1. Immediate deficit reduction will wipe out any hope of economic recovery: is her first point and she might be more accurate had she used the word “immediate” twice, the second time being just before “recovery.”
“When the government cuts spending,” she says, “it lays off workers and cancels orders for all sorts of goods and services that would generate income for companies in the private sector. Those companies, in turn, lay off workers, and the negative effects ripple through the economy.”
This is the standard pablum of speakers who argue against reducing military spending, but I have argued that the purpose of the military is to defend against foreign enemies, not to provide civilian jobs. Likewise, the function of our government is to govern, not to provide direct employment of the civilian labor force. In the first level of employment that Ms. Kramer applauds, where does the government get the money with which it pays the salaries of those workers? Right, it gets it from that second level of workers who are employed by businesses other than the government. Sooner or later, the private sector must be weaned off of the government teat, and the longer it takes for that to happen the harder that process becomes.
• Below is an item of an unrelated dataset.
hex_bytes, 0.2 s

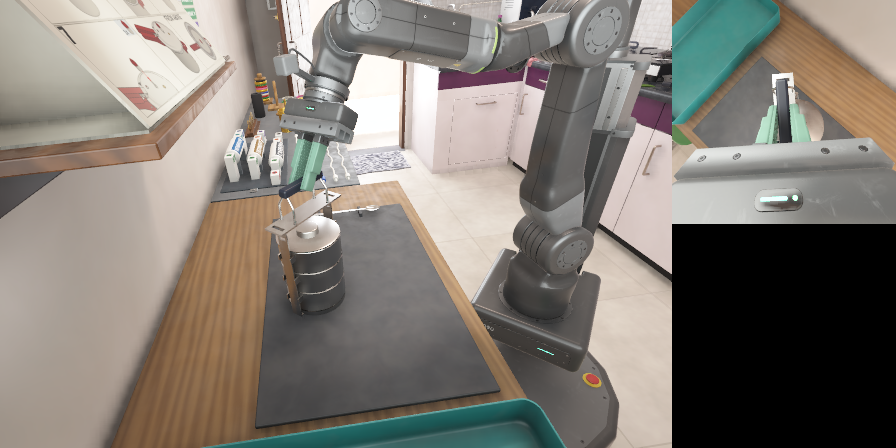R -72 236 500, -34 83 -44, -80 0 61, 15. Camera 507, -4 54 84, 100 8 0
2. Taxes are at their lowest point in more than half a century, preventing investment in and the maintenance of America’s most basic resources: and on this one I agree entirely. Politicians on both sides have been pandering to the self indulgence of a lazy and greedy American public with endless and self destructive tax cuts and this fiscal irresponsibility has led to a position which becomes ever more painful in recovery. And still this campaign is one of even more tax cuts and a circular firing squad of blame for “overspending.”
3. Neither the status quo nor a voucher system will protect Medicare (or any other kind of health care) in the long run: which is another issue that actually is being discussed.
She’s probably right on the point she makes, but then she says that, “Medicare could be significantly protected by cutting out waste. Our health system is riddled with unnecessary tests and procedures…” and goes on to blame complexity and overuse for the cost of health care, which is utter nonsense. The cost of health care is due entirely to the for-profit model of health care delivery and the government’s unwillingness to regulate that industry to even the most miniscule degree. The monetary abuses within the health care delivery industry simply stagger the imagination, and the government is fully complicit in all of them.
4. The U.S. military is outrageously expensive and yet poorly tailored to the actual threats to U.S. national security: and the only argument I have with that is that there actually are no threats to U.S. national security.
5. The U.S. education system is what made this country prosperous in the twentieth century -- but no longer: a point which is sheer idiocy.
What made this country prosperous in the twentieth century was first and foremost that we were the last man standing after World War Two, and second that we developed a robust and effect labor movement which protected the well being of the American worker. Certainly the GI Bill and our education system made a difference and I would not argue that our education system has not deteriorated, but to think that we will regain prosperity by sending everyone to college is absurd.
Obama’s premise that “the jobs of the future require a college education” envisions a future in which everyone is sitting at a computer processing data and manipulating financial resources and where all the goods and services somehow magically happen without human intervention. Garbage picks itself up, foodstuffs pick themselves at farms and transport themselves to… Delusion.